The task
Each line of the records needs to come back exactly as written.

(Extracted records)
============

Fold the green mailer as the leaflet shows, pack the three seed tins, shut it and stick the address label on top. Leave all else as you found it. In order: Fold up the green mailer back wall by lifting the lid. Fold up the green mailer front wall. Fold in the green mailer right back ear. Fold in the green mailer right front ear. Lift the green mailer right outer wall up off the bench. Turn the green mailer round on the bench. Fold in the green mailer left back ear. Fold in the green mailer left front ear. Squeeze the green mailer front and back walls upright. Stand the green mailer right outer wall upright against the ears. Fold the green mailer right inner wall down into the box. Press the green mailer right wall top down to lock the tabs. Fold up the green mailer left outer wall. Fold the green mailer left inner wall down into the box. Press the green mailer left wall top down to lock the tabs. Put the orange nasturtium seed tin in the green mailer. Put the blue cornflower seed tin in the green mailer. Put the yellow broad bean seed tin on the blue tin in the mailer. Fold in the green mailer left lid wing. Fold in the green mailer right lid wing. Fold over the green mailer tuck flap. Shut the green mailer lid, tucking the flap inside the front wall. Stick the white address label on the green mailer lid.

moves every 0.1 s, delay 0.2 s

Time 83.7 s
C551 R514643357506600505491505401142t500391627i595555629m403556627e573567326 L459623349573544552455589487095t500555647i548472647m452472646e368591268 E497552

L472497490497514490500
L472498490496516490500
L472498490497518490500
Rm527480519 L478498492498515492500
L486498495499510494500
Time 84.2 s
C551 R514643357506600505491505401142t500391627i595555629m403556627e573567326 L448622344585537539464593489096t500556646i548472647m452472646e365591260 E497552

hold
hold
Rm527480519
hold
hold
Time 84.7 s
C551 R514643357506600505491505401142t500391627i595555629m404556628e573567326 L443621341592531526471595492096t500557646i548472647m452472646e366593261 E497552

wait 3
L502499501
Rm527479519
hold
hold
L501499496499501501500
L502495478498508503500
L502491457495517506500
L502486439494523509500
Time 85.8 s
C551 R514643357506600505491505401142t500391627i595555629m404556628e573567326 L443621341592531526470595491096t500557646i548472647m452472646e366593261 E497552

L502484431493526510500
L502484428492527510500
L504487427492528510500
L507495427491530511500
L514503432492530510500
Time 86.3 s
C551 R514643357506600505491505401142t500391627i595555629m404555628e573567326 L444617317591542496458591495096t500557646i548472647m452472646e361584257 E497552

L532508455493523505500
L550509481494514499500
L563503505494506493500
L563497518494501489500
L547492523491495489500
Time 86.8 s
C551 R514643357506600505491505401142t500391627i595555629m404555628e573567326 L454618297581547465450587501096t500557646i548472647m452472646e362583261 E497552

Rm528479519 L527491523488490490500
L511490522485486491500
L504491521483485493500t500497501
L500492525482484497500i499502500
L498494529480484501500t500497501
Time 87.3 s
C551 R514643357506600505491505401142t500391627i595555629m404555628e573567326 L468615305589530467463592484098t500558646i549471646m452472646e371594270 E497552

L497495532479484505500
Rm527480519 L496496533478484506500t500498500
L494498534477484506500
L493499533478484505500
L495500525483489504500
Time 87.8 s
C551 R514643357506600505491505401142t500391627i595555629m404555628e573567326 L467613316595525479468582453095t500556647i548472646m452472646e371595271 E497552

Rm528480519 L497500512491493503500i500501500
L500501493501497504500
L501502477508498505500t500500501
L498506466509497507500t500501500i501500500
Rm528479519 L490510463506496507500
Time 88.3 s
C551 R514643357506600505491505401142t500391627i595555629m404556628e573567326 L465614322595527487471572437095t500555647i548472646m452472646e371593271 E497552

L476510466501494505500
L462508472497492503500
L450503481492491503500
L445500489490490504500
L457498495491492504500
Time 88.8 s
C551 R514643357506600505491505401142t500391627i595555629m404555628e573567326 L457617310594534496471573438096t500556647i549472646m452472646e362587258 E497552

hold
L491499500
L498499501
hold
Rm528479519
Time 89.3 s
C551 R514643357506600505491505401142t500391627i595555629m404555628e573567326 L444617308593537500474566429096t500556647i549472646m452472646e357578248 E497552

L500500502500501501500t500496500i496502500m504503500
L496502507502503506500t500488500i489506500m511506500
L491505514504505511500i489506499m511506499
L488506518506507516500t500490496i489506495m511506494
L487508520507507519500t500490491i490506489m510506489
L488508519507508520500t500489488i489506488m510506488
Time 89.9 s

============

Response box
Fold the green mailer as the leaflet shows, pack the three seed tins, shut it and stick the address label on top. Leave all else as you found it. In order: Fold up the green mailer back wall by lifting the lid. Fold up the green mailer front wall. Fold in the green mailer right back ear. Fold in the green mailer right front ear. Lift the green mailer right outer wall up off the bench. Turn the green mailer round on the bench. Fold in the green mailer left back ear. Fold in the green mailer left front ear. Squeeze the green mailer front and back walls upright. Stand the green mailer right outer wall upright against the ears. Fold the green mailer right inner wall down into the box. Press the green mailer right wall top down to lock the tabs. Fold up the green mailer left outer wall. Fold the green mailer left inner wall down into the box. Press the green mailer left wall top down to lock the tabs. Put the orange nasturtium seed tin in the green mailer. Put the blue cornflower seed tin in the green mailer. Put the yellow broad bean seed tin on the blue tin in the mailer. Fold in the green mailer left lid wing. Fold in the green mailer right lid wing. Fold over the green mailer tuck flap. Shut the green mailer lid, tucking the flap inside the front wall. Stick the white address label on the green mailer lid.

moves every 0.1 s, delay 0.2 s

Time 83.7 s
C551 R514643357506600505491505401142t500391627i595555629m403556627e573567326 L459623349573544552455589487095t500555647i548472647m452472646e368591268 E497552

L472497490497514490500
L472498490496516490500
L472498490497518490500
Rm527480519 L478498492498515492500
L486498495499510494500
Time 84.2 s
C551 R514643357506600505491505401142t500391627i595555629m403556627e573567326 L448622344585537539464593489096t500556646i548472647m452472646e365591260 E497552

hold
hold
Rm527480519
hold
hold
Time 84.7 s
C551 R514643357506600505491505401142t500391627i595555629m404556628e573567326 L443621341592531526471595492096t500557646i548472647m452472646e366593261 E497552

wait 3
L502499501
Rm527479519
hold
hold
L501499496499501501500
L502495478498508503500
L502491457495517506500
L502486439494523509500
Time 85.8 s
C551 R514643357506600505491505401142t500391627i595555629m404556628e573567326 L443621341592531526470595491096t500557646i548472647m452472646e366593261 E497552

L502484431493526510500
L502484428492527510500
L504487427492528510500
L507495427491530511500
L514503432492530510500
Time 86.3 s
C551 R514643357506600505491505401142t500391627i595555629m404555628e573567326 L444617317591542496458591495096t500557646i548472647m452472646e361584257 E497552

L532508455493523505500
L550509481494514499500
L563503505494506493500
L563497518494501489500
L547492523491495489500
Time 86.8 s
C551 R514643357506600505491505401142t500391627i595555629m404555628e573567326 L454618297581547465450587501096t500557646i548472647m452472646e362583261 E497552

Rm528479519 L527491523488490490500
L511490522485486491500
L504491521483485493500t500497501
L500492525482484497500i499502500
L498494529480484501500t500497501
Time 87.3 s
C551 R514643357506600505491505401142t500391627i595555629m404555628e573567326 L468615305589530467463592484098t500558646i549471646m452472646e371594270 E497552

L497495532479484505500
Rm527480519 L496496533478484506500t500498500
L494498534477484506500
L493499533478484505500
L495500525483489504500
Time 87.8 s
C551 R514643357506600505491505401142t500391627i595555629m404555628e573567326 L467613316595525479468582453095t500556647i548472646m452472646e371595271 E497552

Rm528480519 L497500512491493503500i500501500
L500501493501497504500
L501502477508498505500t500500501
L498506466509497507500t500501500i501500500
Rm528479519 L490510463506496507500
Time 88.3 s
C551 R514643357506600505491505401142t500391627i595555629m404556628e573567326 L465614322595527487471572437095t500555647i548472646m452472646e371593271 E497552

L476510466501494505500
L462508472497492503500
L450503481492491503500
L445500489490490504500
L457498495491492504500
Time 88.8 s
C551 R514643357506600505491505401142t500391627i595555629m404555628e573567326 L457617310594534496471573438096t500556647i549472646m452472646e362587258 E497552

hold
L491499500
L498499501
hold
Rm528479519
Time 89.3 s
C551 R514643357506600505491505401142t500391627i595555629m404555628e573567326 L444617308593537500474566429096t500556647i549472646m452472646e357578248 E497552

L500500502500501501500t500496500i496502500m504503500
L496502507502503506500t500488500i489506500m511506500
L491505514504505511500i489506499m511506499
L488506518506507516500t500490496i489506495m511506494
L487508520507507519500t500490491i490506489m510506489
L488508519507508520500t500489488i489506488m510506488
Time 89.9 s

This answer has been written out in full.